4. L’EDITION CRITIQUE ET LA TRADUCTION

L’ensemble des sources que nous venons de présenter, nous a permis d’établir l’édition critique du

yogapāda et de son commentaire par Rāmakaṇṭha (annexe 1 p. 283). Ce travail s’appuie, pour le

commentaire, sur le seul manuscrit du BORI, et pour le tantra, sur ce même manuscrit et les autres sources disponibles : l’édition de N. R. Bhatt, les manuscrits de Katmandou et les quelques citations. Nous indiquons systématiquement dans l’apparat critique la leçon retenue par N. R. Bhatt (EC) et celle du manuscrit de Katmandou utilisé dans son édition (ca). Afin de ne pas alourdir l’apparat critique – et aussi de nous éviter un travail fastidieux et largement inutile –, nous ne signalons les autres leçons référencées dans l’édition de N. R. Bhatt que dans les rares cas où nous y avons eu recours (YP 1.14b, 2.80d, 4.17d, et 5.5b), soit pour conforter le texte du manuscrit du BORI, soit pour des corrections mineures.

La translittération en écriture latine du manuscrit du BORI rédigé en écriture śāradā s’est appuyée sur la présentation de cette graphie par Walter Slaje46. L’édition de N. R. Bhatt, qui fournit le texte du tantra en nāgarī dans une leçon généralement cohérente avec celle du manuscrit, a permis de constituer un jeu de graphèmes qui a ensuite servi de support à la translittération du commentaire. La bonne lisibilité et la régularité du style d’écriture du manuscrit ont grandement facilité le travail. Les ressemblances entre certains graphèmes de la śāradā pourraient être la source d’erreurs de translittération. Nous indiquons ci-après les principaux cas de confusion possibles, illustrés par des exemples de graphèmes tirés du manuscrit du BORI :

ku kta

ca śa

tta tu

ma sa

va [410E045b-3] rva [410E045b-2]

su [413E047a-10] sva [432E056b-2] ou bien :

su [418E049b-12] sva [424E052b-13] (même similitude dhu/dhva, ṣu/ṣva, etc.)

ṣṭa ṣṭha

radhyā khyā (cf. [450E065b-5])

Le manuscrit du BORI étant notre unique source du commentaire, le travail d’émendation a été mené avec une extrême prudence afin d’éviter les corrections abusives. Il nous est arrivé maintes fois d’envisager des émendations qui, après relecture, se sont avérées inutiles. Dans le souci de préserver l’intégrité du texte, nous avons renoncé à amender certains passages lorsque les corrections envisageables paraissaient trop importantes ou que plusieurs solutions étaient possibles. Nous les signalons alors dans les notes de bas de page.

Le manuscrit du BORI fournit un texte d’une excellente qualité. Certes les corrections apportées sont nombreuses, mais la plupart sont mineures. Bien des passages n’en requièrent aucune. Nous avons

préféré laisser en l’état les passages manifestement corrompus plutôt que de risquer des émendations importantes. Nos corrections se réduisent pour la plupart à l’ajout d’une syllabe manquante, au retrait d’une syllabe indûment redoublée, au retrait d’un passage répété en raison de la présence du même mot à peu de distance, ou à un changement de vocalisme (en particulier dans les cas de confusion entre les graphies, notamment ā/e/o, e/ai, o/au).

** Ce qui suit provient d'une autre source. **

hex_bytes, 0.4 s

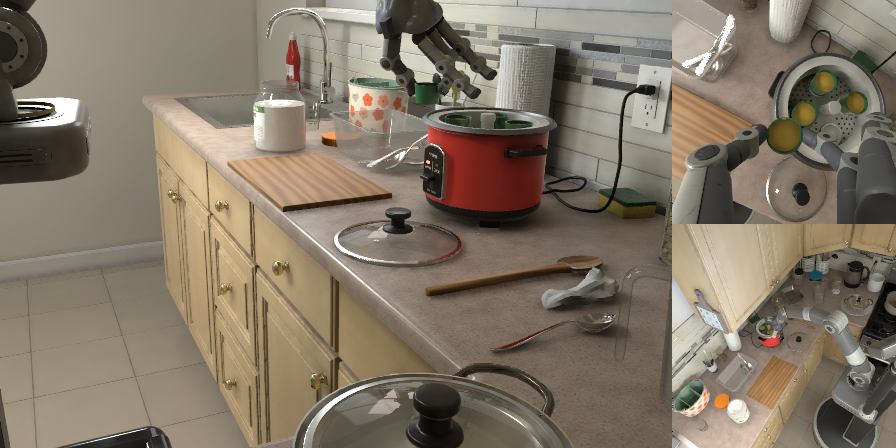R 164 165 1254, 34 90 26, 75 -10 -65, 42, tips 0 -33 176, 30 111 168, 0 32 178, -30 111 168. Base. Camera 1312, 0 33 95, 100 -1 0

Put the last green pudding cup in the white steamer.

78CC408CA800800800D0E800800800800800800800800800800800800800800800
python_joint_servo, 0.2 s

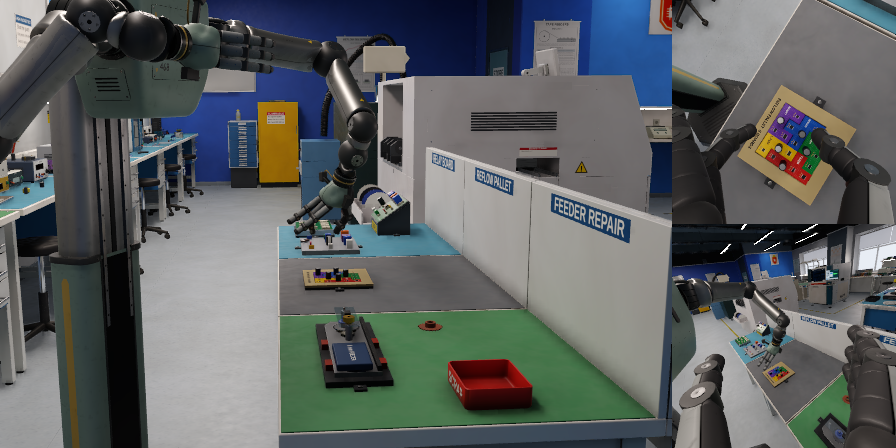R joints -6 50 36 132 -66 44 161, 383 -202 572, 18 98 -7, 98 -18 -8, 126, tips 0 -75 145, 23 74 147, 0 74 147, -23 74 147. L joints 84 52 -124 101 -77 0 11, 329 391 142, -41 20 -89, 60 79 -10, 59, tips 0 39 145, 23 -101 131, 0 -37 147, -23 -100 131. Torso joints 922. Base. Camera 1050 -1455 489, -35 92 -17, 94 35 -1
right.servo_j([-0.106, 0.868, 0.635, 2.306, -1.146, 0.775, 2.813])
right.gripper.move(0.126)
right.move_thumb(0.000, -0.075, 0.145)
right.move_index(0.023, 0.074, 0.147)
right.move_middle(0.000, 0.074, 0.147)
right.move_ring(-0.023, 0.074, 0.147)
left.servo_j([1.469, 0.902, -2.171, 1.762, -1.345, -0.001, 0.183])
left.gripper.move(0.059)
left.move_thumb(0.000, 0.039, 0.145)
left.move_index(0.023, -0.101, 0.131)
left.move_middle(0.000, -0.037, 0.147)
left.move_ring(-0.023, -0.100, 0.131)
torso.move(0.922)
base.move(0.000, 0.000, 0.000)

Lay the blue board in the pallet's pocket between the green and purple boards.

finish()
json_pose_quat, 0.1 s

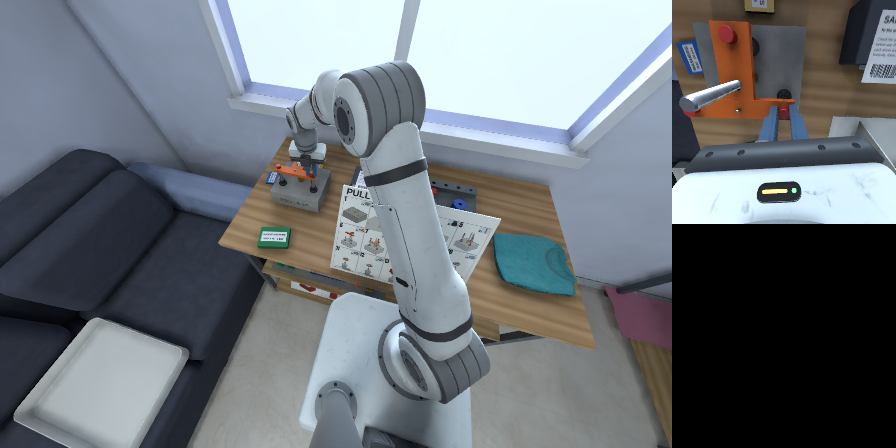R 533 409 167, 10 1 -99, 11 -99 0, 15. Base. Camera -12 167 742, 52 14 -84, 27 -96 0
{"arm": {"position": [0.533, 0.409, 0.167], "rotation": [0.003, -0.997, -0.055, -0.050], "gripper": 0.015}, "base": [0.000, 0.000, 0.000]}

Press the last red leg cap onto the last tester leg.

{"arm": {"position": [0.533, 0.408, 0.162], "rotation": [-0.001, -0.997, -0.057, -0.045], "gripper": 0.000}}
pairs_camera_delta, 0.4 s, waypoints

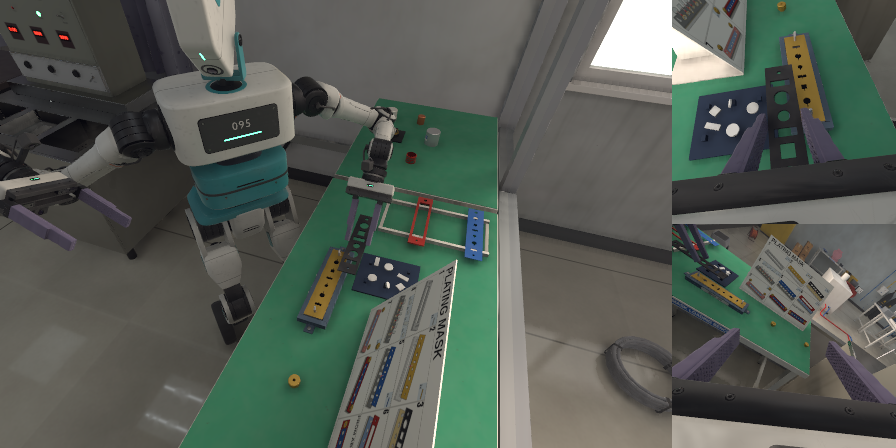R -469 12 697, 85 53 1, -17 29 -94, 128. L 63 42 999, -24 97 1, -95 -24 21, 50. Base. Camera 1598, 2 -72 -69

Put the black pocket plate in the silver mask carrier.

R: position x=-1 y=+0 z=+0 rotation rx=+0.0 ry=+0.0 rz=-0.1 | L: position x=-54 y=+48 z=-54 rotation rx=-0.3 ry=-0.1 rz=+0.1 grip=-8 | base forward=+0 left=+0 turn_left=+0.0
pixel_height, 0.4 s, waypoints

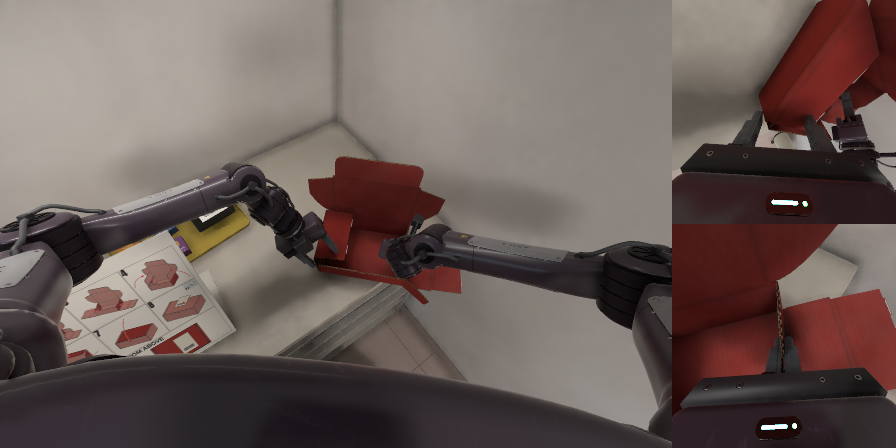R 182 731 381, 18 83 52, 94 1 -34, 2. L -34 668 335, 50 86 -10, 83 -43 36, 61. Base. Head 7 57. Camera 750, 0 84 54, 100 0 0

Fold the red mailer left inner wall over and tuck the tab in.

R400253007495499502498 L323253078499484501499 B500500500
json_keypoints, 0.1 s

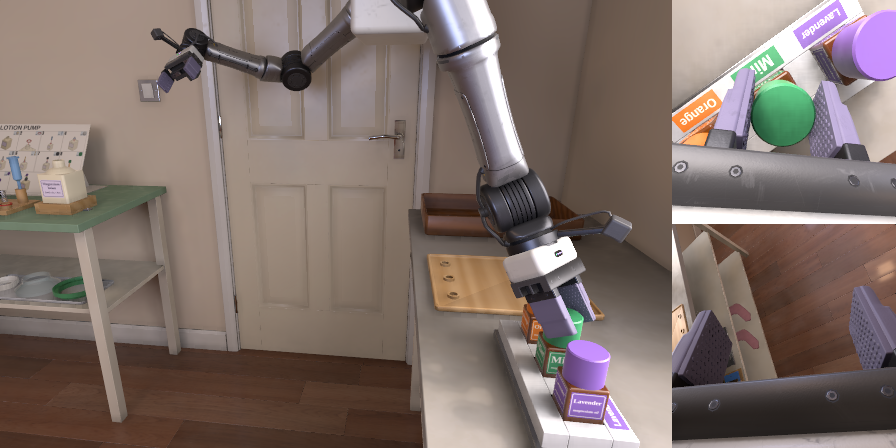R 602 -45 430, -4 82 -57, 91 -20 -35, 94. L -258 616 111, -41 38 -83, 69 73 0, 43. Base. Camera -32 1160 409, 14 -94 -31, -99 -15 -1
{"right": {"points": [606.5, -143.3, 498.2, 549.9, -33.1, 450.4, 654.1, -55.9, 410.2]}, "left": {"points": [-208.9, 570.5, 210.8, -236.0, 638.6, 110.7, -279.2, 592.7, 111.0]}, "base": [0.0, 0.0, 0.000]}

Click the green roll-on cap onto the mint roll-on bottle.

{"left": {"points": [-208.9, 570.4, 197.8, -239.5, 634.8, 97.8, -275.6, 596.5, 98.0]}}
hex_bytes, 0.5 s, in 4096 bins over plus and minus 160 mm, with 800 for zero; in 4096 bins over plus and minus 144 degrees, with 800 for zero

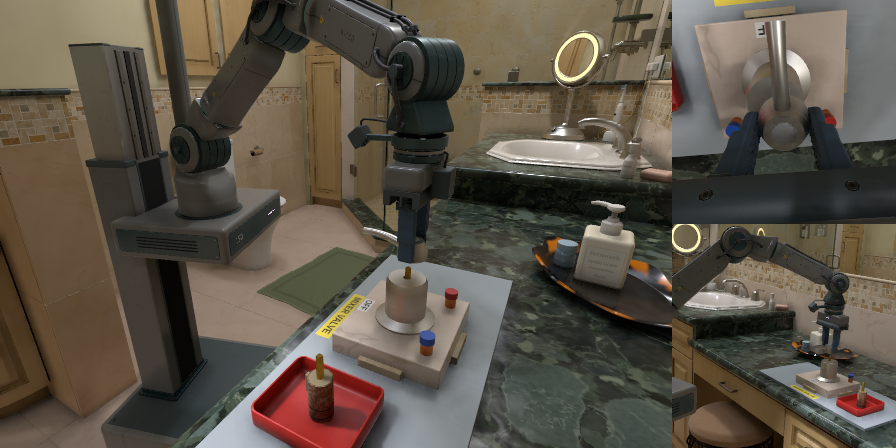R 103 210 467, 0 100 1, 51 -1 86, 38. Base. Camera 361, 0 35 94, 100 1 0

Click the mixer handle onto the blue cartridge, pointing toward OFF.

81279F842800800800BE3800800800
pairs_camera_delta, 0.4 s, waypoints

Le manuscrit donne fréquemment Pātāñjala pour Pātañjala, et presque systématiquement Pātañjali ou Pātāñjali pour Patañjali. Cette faute répétitive pourrait indiquer (G. Miśra) que le commentateur, peu susceptible de commettre une telle bévue, n’aurait pas rédigé lui-même le texte, mais l’aurait dicté à un copiste. Une autre faute d’orthographe systématique est skanda pour skandha (YP 2.25c et commentaire YP 4.86-89ab).

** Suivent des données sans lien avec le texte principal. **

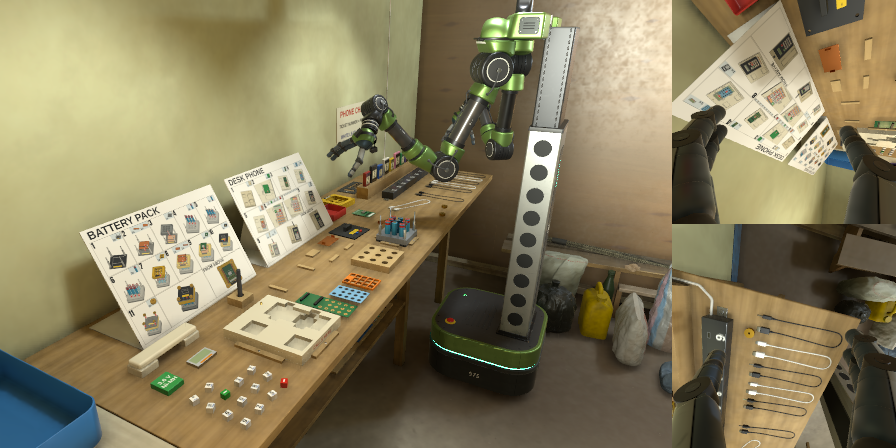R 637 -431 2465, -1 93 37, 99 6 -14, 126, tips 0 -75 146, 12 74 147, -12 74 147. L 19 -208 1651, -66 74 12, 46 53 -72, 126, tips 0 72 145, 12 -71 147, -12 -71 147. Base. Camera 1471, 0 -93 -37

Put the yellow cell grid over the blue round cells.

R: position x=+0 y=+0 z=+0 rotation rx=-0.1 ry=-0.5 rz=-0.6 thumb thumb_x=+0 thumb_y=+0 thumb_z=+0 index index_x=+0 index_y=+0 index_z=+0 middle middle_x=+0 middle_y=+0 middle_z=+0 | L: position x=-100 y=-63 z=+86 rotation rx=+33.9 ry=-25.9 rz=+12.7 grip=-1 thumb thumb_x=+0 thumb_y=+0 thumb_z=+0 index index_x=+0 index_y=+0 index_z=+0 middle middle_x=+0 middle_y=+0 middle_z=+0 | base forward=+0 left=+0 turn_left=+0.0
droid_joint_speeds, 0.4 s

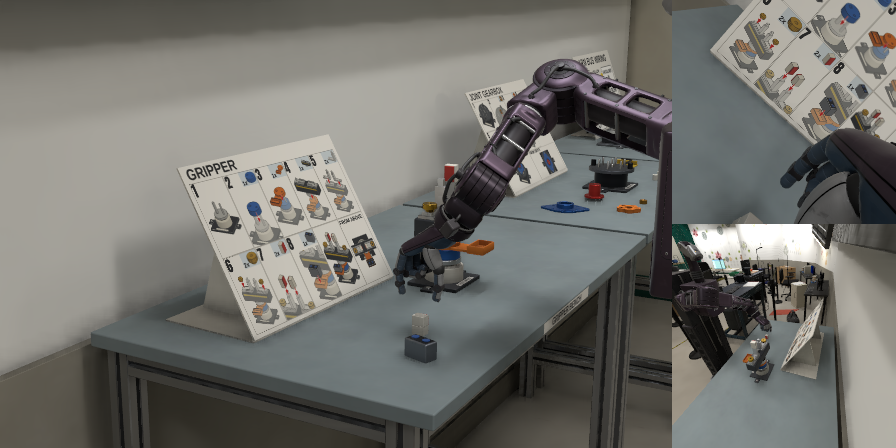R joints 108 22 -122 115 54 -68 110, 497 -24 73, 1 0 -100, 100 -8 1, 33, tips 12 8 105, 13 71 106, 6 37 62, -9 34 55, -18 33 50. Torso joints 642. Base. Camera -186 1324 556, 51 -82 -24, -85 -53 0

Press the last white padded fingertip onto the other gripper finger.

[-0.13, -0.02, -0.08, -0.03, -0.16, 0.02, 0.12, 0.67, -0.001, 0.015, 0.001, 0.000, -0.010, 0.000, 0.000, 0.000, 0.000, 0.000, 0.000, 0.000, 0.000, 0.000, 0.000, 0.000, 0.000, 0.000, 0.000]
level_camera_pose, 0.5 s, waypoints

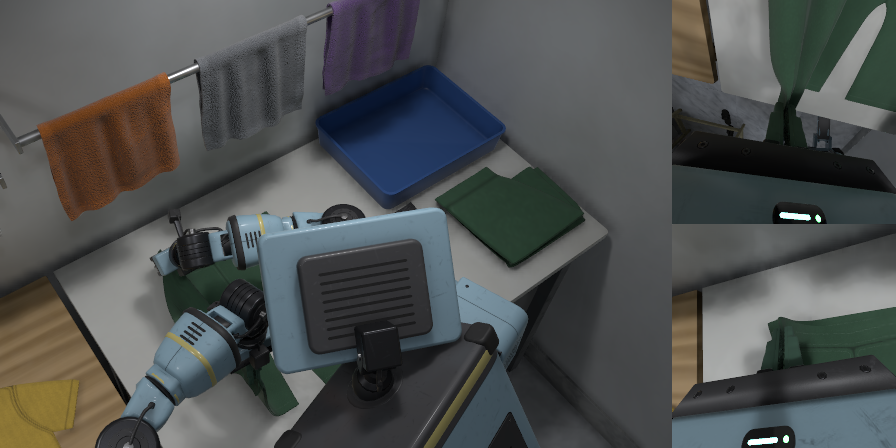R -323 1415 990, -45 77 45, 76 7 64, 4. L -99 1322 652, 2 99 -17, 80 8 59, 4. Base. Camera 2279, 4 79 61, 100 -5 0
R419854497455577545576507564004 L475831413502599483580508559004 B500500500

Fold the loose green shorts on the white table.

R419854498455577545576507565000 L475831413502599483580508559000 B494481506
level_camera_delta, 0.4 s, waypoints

L’établissement du texte du tantra a été guidé par la recherche de la meilleure cohérence possible entre le tantra et le commentaire. Rāmakaṇṭha ne glose pas systématiquement le tantra terme à terme, et lorsque c’est le cas, il ne cite pas toujours littéralement le mot qu’il explique. Aucune raison évidente n’explique la présence ou l’absence de glose littérale. Il est compréhensible que, du fait de sa position de théologien, Rāmakaṇṭha s’étende longuement sur les passages philosophiques et soit beaucoup plus succinct sur les passages descriptifs. Le commentaire seul ne permet donc pas de reconstituer avec certitude le texte du tantra que le commentateur avait sous les yeux, mais la citation des strophes du tantra dans le manuscrit du BORI, de façon intégrale et non pas sous la forme de

pratīka, la multiplicité des autres sources, et la structure métrique du texte, procurent une bonne

assurance à la mise en forme du texte du tantra. Dans les situations incertaines où les leçons de diverses sources diffèrent, mais sont également possibles, nous avons privilégié la leçon du manuscrit du BORI dans la mesure où elle est recevable tant sur les plans de la métrique et de la grammaire que sur celui du sens.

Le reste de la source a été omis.